In a terminal, navigate to the directory where you downloaded the code:
$ cd Desktop/opencv-machine-learning
Before we create a new conda environment, we want to make sure we added the Conda- Forge channel to our list of trusted conda channels:
$ conda config --add channels conda-forge
The Conda-Forge channel is led by an open-source community that provides a wide variety of code recipes and software packages (for more info, see https://conda-forge.github.io). Specifically, it provides an OpenCV package for 64-bit Windows, which will simplify the remaining steps of the installation.
Then run the following command to create a conda environment based on Python 3.5, which will also install all the necessary packages listed in the file requirements.txt in one fell swoop:
$ conda create -n Python3 python=3.5 --file requirements.txt
To activate the environment, type one of the following, depending on your platform:
$ source activate Python3 # on Linux / Mac OS X
$ activate Python3 # on Windows
Once we close the terminal, the session will be deactivated—so we will have to run this last command again the next time we open a terminal. We can also deactivate the environment by hand:
$ source deactivate # on Linux / Mac OS X
$ deactivate # on Windows
And done!
It’s a good idea to double-check your installation. While our terminal is still open, we fire up IPython, which is an interactive shell to run Python commands:
$ ipython
Now make sure that you are running (at least) Python 3.5 and not Python 2.7. You might see the version number displayed in IPython's welcome message. If not, you can run the following commands:
In [1]:
import sys
print(sys.version)
Now try to import OpenCV:
In [2]:
import cv2
You should get no error messages. Then try to find out the version number:
In [3]:
cv2.__version__
Out[3]:
Make sure that the Python version reads 3.5 or 3.6, but not 2.7. Additionally, make sure that OpenCV's version number reads at least 3.1.0; otherwise, you will not be able to use some OpenCV functionality later on.

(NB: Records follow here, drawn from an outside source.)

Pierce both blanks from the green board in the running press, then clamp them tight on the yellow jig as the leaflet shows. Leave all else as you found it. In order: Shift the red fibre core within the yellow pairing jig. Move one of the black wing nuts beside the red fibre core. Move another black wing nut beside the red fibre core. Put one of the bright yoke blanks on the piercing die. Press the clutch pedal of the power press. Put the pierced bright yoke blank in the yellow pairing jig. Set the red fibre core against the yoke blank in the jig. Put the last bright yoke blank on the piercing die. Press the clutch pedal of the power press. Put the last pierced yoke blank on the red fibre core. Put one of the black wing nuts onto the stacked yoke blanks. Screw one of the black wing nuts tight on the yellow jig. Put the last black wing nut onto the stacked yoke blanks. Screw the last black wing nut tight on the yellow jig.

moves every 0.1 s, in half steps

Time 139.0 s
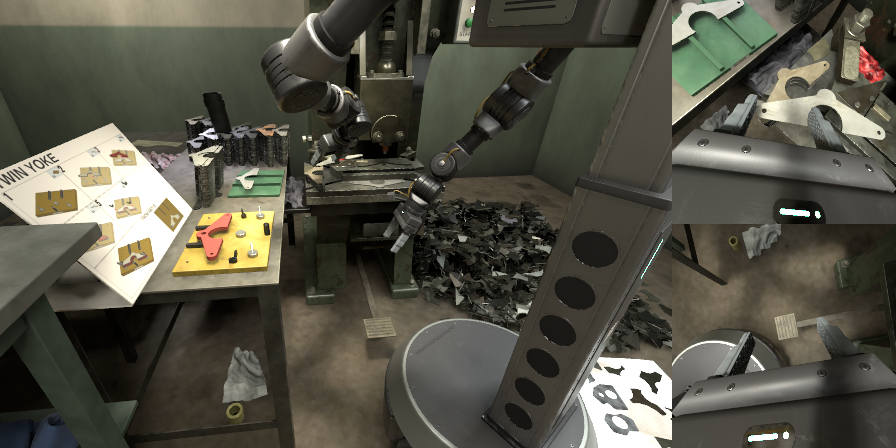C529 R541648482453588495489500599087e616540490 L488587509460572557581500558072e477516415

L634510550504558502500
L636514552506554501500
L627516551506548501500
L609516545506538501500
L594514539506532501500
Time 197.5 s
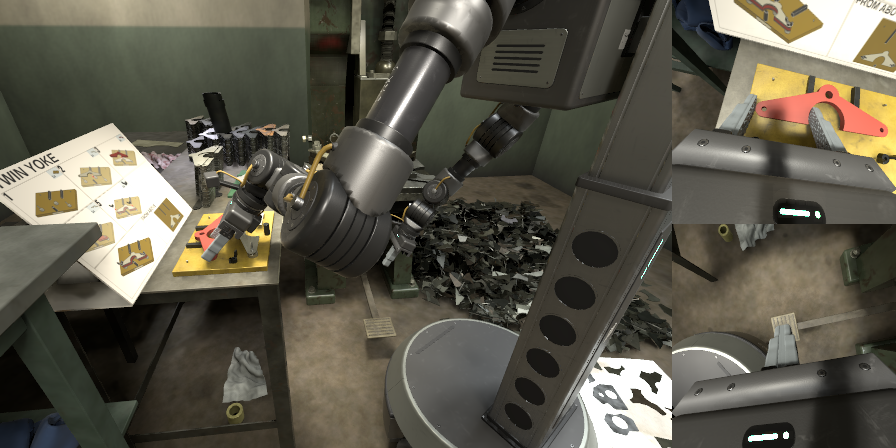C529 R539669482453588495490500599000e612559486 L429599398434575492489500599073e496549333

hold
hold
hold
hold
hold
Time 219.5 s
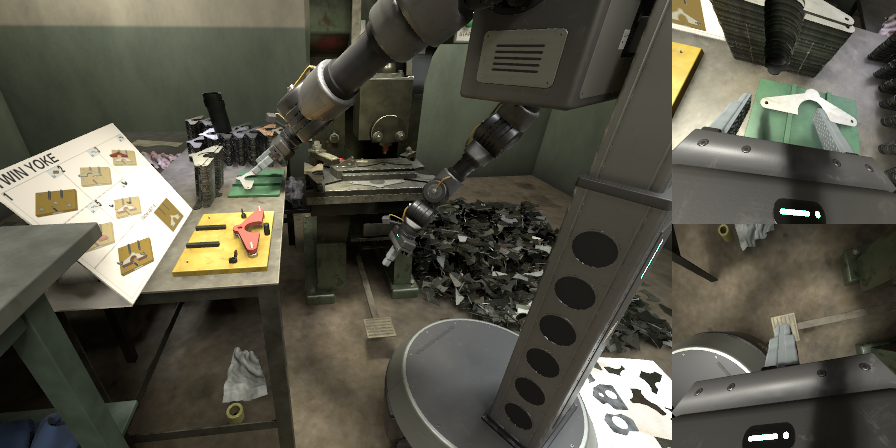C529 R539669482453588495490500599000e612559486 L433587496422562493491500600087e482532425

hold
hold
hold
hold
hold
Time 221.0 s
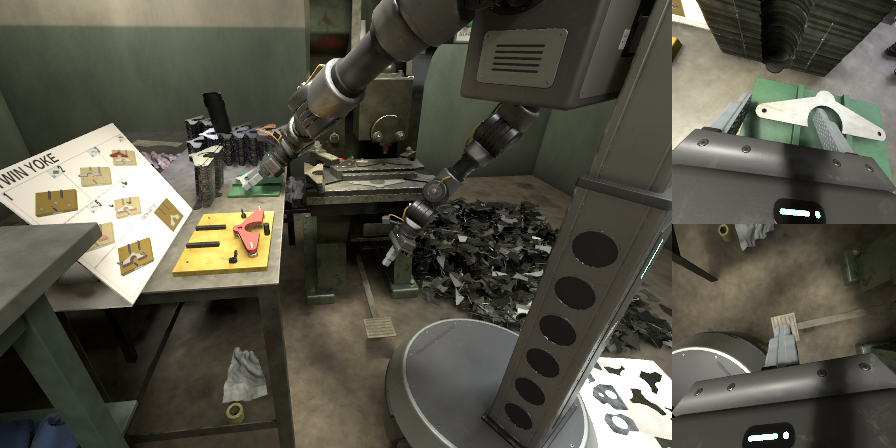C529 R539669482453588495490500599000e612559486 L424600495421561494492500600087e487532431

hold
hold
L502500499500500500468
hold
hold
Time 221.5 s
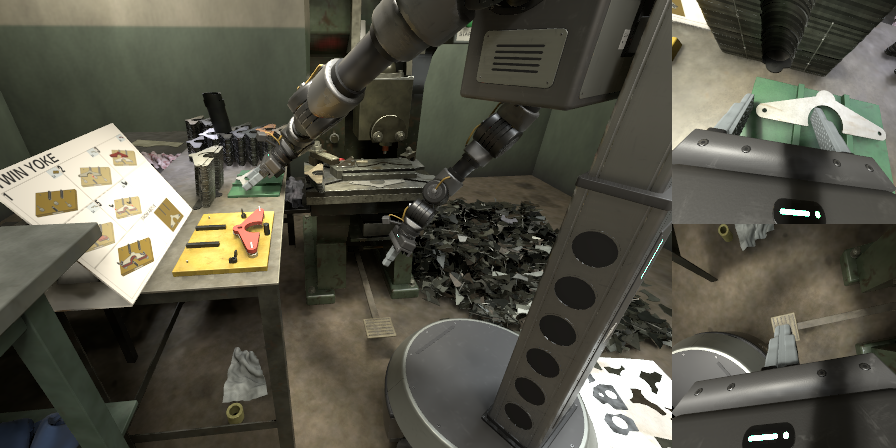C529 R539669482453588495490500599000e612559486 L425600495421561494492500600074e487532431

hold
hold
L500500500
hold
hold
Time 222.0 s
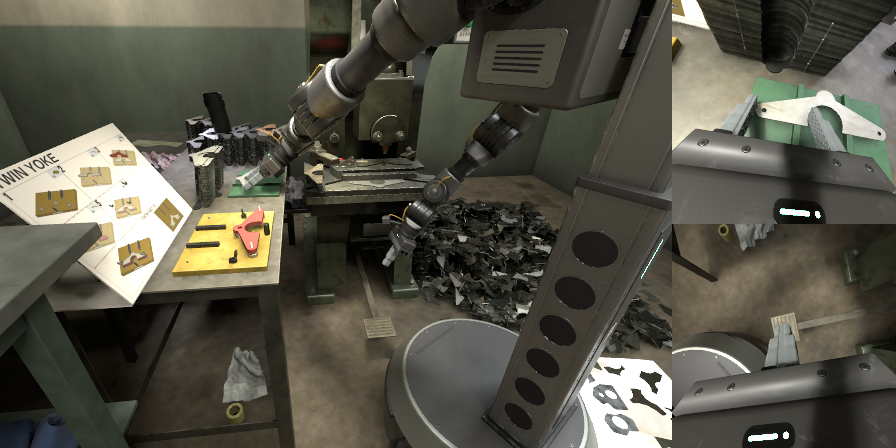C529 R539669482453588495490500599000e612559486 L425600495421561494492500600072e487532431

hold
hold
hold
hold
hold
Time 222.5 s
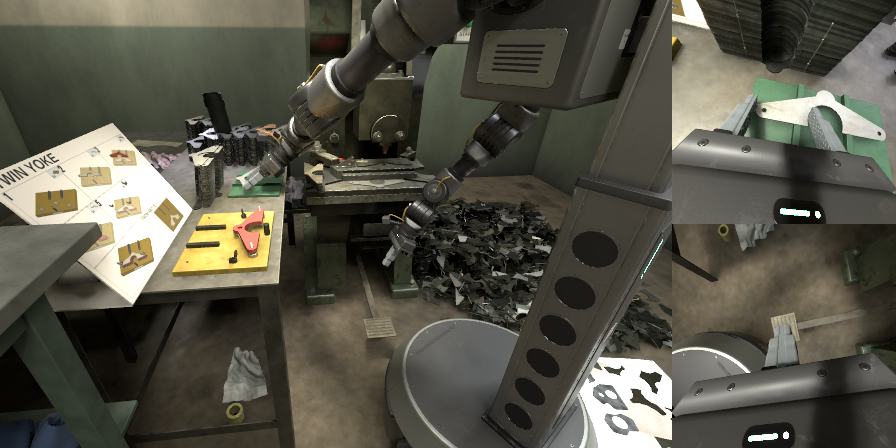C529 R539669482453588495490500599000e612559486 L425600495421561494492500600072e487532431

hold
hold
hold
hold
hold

You can then exit the IPython shell by typing exit - or hitting Ctrl + D and confirming that you want to quit.
Alternatively, you can run the code in a web browser thanks to Jupyter Notebook. If you have never heard of Jupyter Notebooks or played with them before, trust me - you will love them! If you followed the directions as mentioned earlier and installed the Python Anaconda stack, Jupyter is already installed and ready to go. In a terminal, type as follows:
$ jupyter notebook
This will automatically open a browser window, showing a list of files in the current directory. Click on the opencv-machine-learning folder, then on the notebooks folder, and voila! Here you will find all the code for this book, ready for you to be explored.
Check out pages 20 and 21 in the book to find helpful tips about how to navigate a Jupyter Notebook!
In [4]:
dir(cv2.ml)
Out[4]:
If you have installed an older version of OpenCV, the ml module might
not be present. For example, the $k$-nearest neighbor algorithm (which we
will talk about in Chapter 3, First Steps in Supervised Learning) used to be
called cv2.KNearest but is now called cv2.ml.KNearest_create.
In order to avoid confusion throughout the book, I therefore recommend using at least OpenCV 3.1.